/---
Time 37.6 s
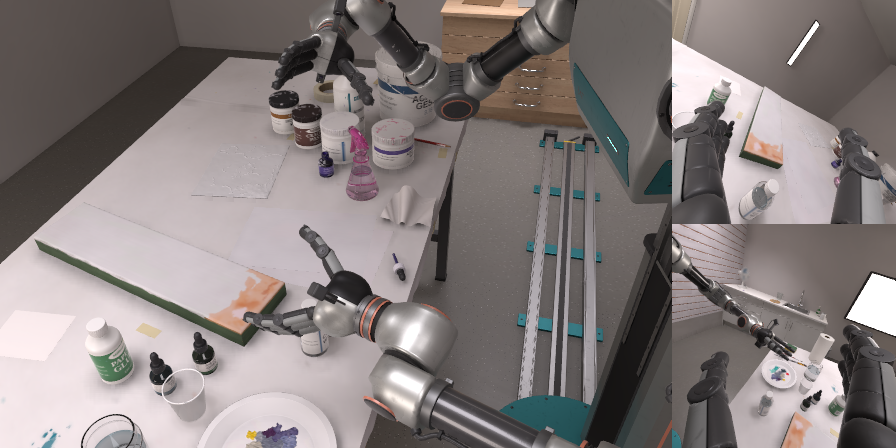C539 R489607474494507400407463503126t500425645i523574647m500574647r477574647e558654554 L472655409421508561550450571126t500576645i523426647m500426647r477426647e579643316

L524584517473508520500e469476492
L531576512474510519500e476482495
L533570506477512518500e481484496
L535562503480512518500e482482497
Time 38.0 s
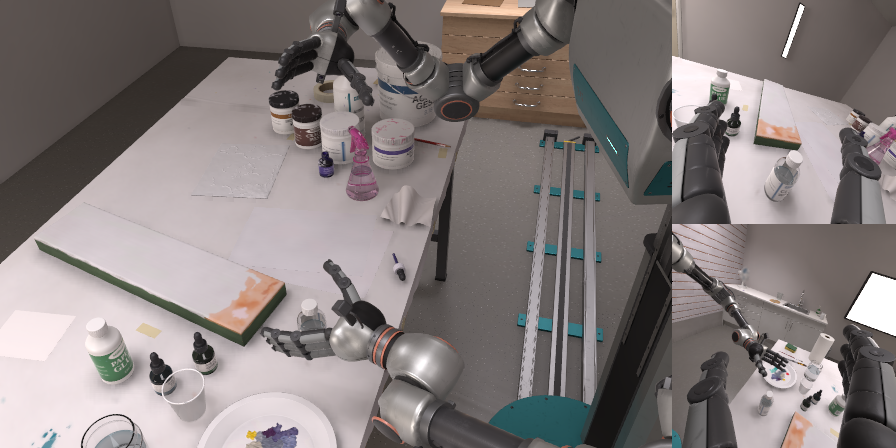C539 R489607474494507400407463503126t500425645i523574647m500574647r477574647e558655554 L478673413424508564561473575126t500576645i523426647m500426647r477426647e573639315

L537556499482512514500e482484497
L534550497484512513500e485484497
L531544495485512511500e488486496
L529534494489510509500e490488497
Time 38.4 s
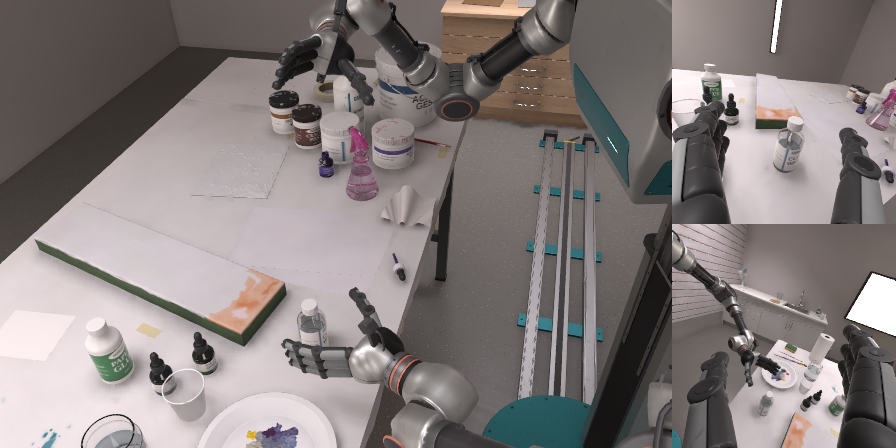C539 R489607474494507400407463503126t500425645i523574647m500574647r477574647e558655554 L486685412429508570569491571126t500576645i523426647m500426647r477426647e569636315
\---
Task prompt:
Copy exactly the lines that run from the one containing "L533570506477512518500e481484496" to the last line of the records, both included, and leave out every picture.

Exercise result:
L533570506477512518500e481484496
L535562503480512518500e482482497
Time 38.0 s
C539 R489607474494507400407463503126t500425645i523574647m500574647r477574647e558655554 L478673413424508564561473575126t500576645i523426647m500426647r477426647e573639315

L537556499482512514500e482484497
L534550497484512513500e485484497
L531544495485512511500e488486496
L529534494489510509500e490488497
Time 38.4 s
C539 R489607474494507400407463503126t500425645i523574647m500574647r477574647e558655554 L486685412429508570569491571126t500576645i523426647m500426647r477426647e569636315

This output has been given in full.